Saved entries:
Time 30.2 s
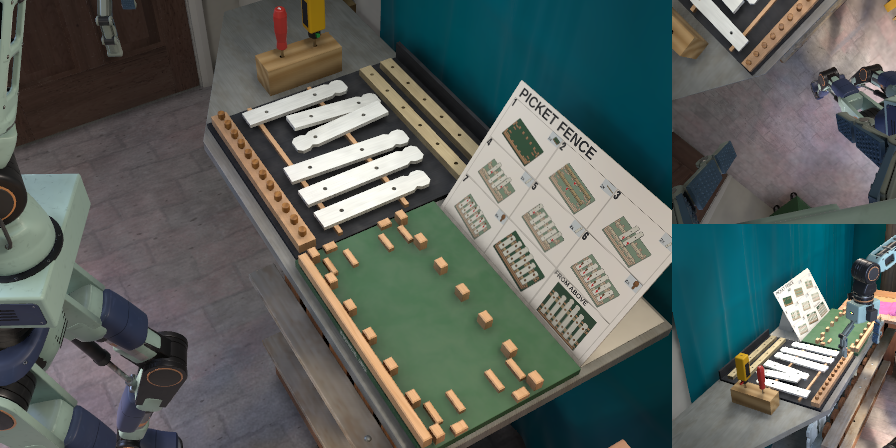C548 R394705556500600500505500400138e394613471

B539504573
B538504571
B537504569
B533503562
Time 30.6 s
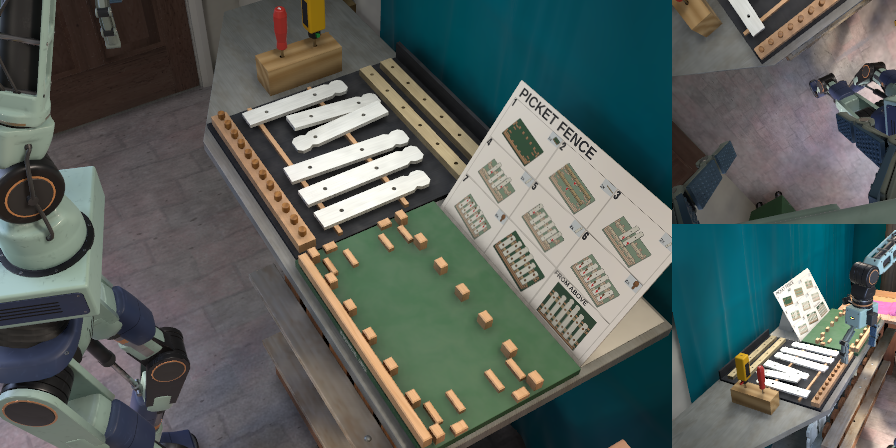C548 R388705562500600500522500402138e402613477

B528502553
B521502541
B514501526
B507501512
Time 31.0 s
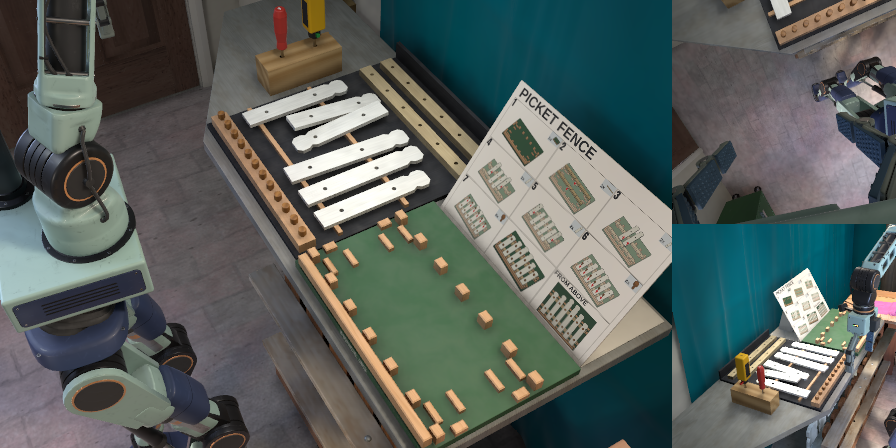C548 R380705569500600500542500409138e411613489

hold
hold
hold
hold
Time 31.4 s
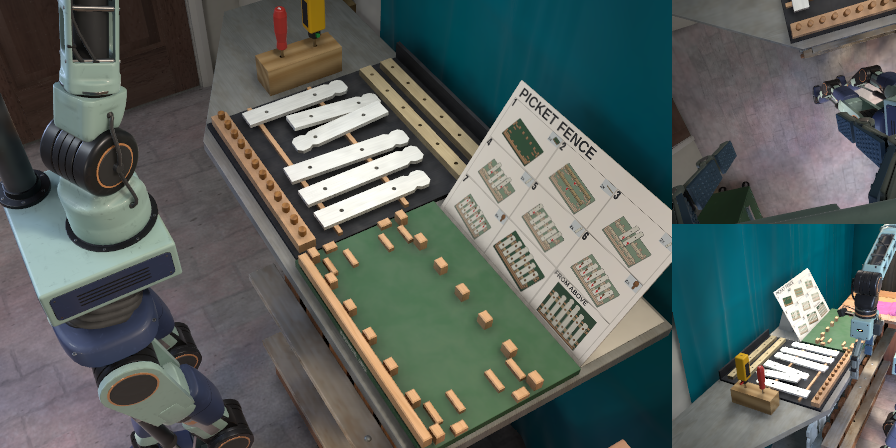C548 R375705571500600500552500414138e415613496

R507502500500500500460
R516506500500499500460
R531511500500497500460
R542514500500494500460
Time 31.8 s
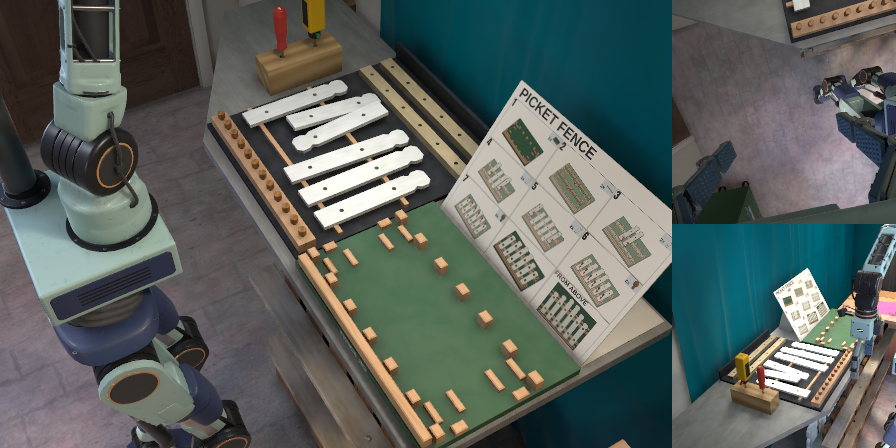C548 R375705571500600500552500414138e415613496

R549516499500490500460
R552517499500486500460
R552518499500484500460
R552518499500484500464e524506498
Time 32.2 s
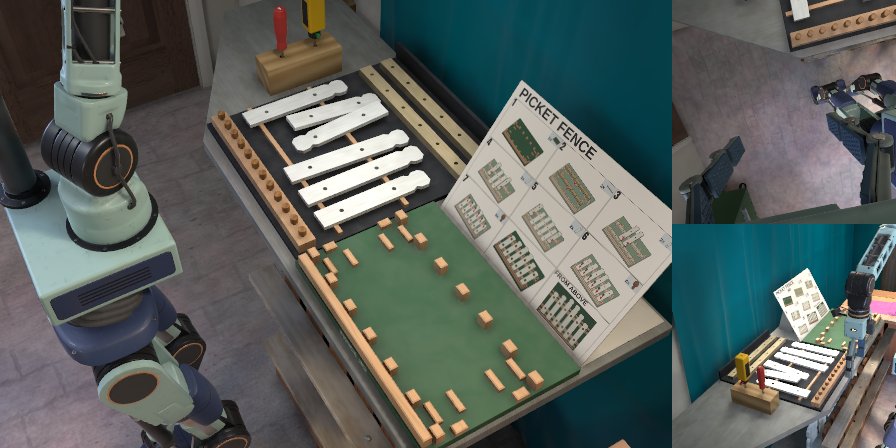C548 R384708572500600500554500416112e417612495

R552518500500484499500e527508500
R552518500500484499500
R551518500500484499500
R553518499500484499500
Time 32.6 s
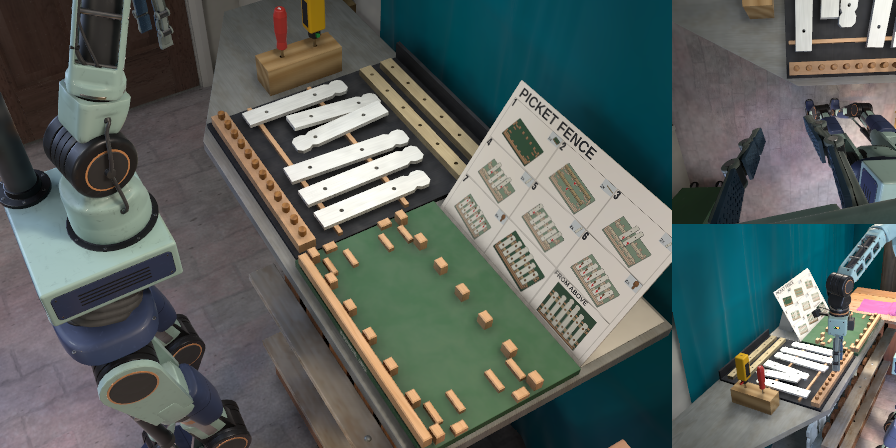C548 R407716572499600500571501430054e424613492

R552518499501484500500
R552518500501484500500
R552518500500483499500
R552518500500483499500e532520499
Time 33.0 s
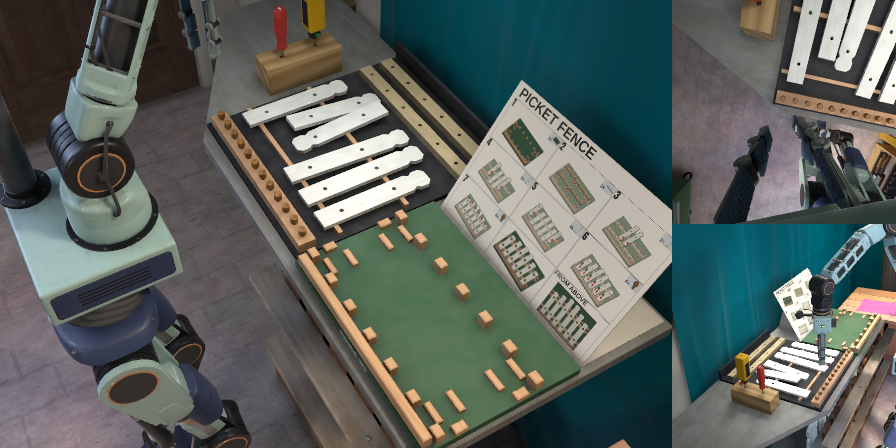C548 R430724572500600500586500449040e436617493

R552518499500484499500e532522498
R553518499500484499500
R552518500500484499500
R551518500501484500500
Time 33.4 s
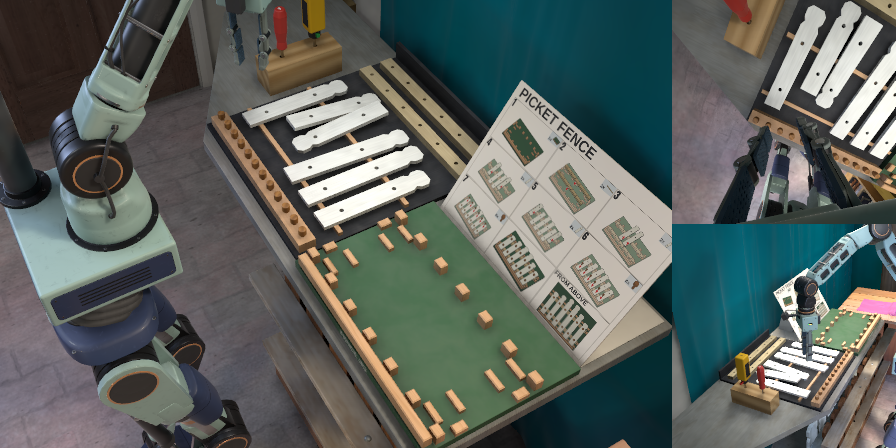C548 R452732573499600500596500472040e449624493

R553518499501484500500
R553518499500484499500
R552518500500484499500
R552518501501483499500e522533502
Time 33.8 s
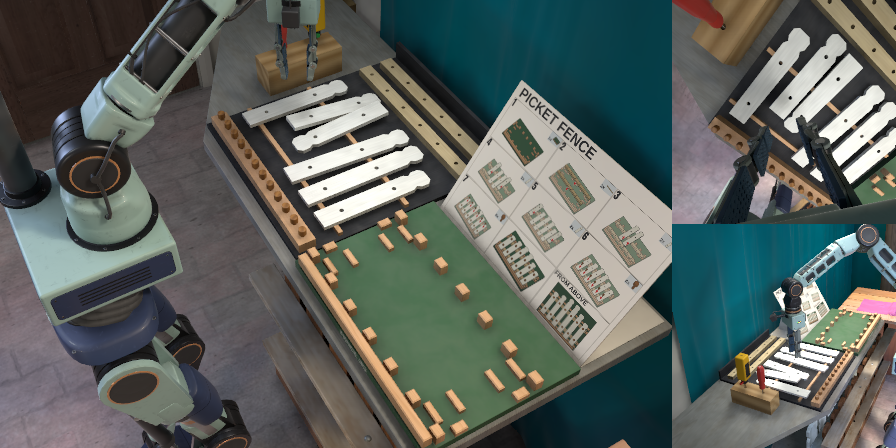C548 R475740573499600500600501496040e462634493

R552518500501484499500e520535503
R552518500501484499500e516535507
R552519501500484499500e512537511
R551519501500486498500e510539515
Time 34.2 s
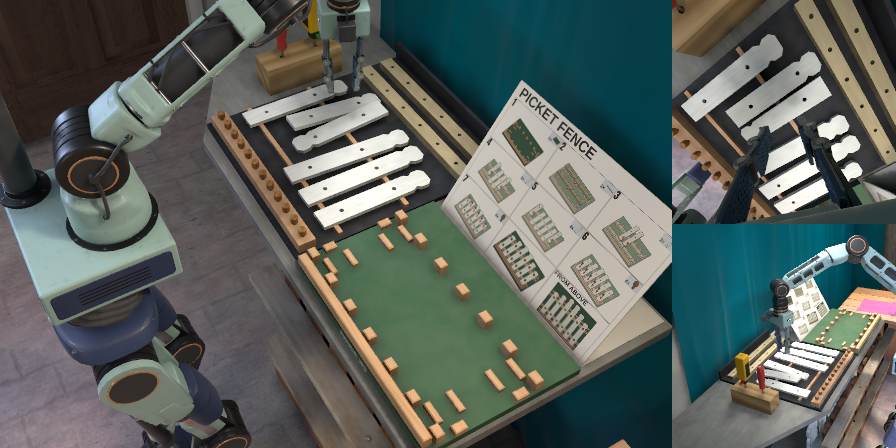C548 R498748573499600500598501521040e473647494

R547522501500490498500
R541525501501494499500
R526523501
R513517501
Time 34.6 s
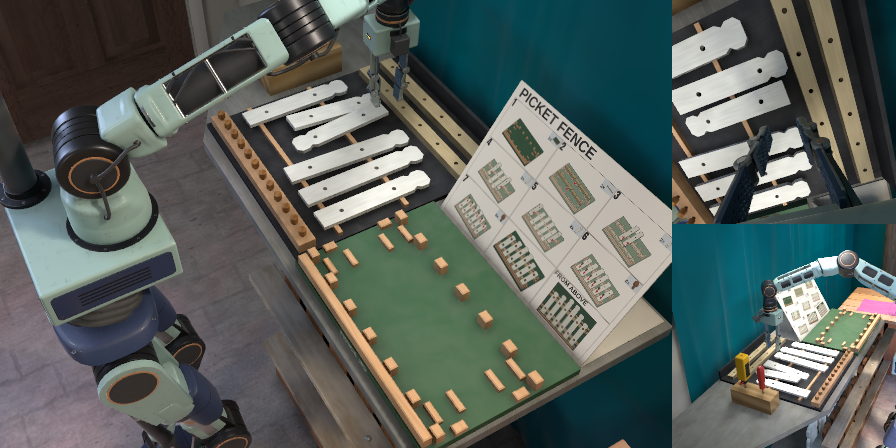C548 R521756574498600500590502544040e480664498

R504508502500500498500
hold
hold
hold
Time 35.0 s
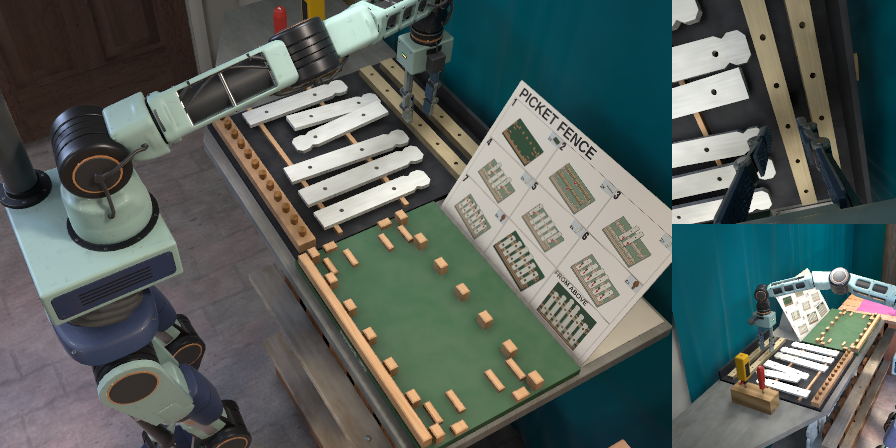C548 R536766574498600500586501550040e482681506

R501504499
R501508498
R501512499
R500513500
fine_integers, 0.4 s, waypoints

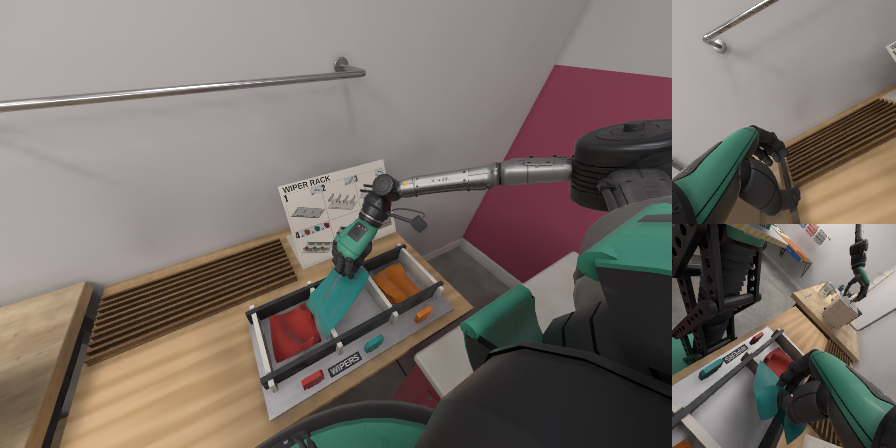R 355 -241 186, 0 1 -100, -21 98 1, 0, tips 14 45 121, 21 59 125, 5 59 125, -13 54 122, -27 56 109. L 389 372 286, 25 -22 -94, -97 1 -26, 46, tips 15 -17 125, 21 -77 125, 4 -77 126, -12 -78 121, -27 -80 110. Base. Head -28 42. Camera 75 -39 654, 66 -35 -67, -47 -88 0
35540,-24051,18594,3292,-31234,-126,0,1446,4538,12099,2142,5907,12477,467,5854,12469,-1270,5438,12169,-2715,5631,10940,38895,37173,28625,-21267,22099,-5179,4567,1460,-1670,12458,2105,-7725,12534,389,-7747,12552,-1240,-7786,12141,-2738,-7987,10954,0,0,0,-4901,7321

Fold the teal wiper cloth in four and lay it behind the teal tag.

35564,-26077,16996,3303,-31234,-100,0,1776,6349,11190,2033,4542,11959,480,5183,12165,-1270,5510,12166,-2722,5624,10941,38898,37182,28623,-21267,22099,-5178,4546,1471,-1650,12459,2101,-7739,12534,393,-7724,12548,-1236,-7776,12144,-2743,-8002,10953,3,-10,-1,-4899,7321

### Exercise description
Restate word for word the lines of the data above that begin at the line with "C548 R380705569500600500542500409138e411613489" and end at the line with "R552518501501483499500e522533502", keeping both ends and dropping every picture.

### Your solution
C548 R380705569500600500542500409138e411613489

hold
hold
hold
hold
Time 31.4 s
C548 R375705571500600500552500414138e415613496

R507502500500500500460
R516506500500499500460
R531511500500497500460
R542514500500494500460
Time 31.8 s
C548 R375705571500600500552500414138e415613496

R549516499500490500460
R552517499500486500460
R552518499500484500460
R552518499500484500464e524506498
Time 32.2 s
C548 R384708572500600500554500416112e417612495

R552518500500484499500e527508500
R552518500500484499500
R551518500500484499500
R553518499500484499500
Time 32.6 s
C548 R407716572499600500571501430054e424613492

R552518499501484500500
R552518500501484500500
R552518500500483499500
R552518500500483499500e532520499
Time 33.0 s
C548 R430724572500600500586500449040e436617493

R552518499500484499500e532522498
R553518499500484499500
R552518500500484499500
R551518500501484500500
Time 33.4 s
C548 R452732573499600500596500472040e449624493

R553518499501484500500
R553518499500484499500
R552518500500484499500
R552518501501483499500e522533502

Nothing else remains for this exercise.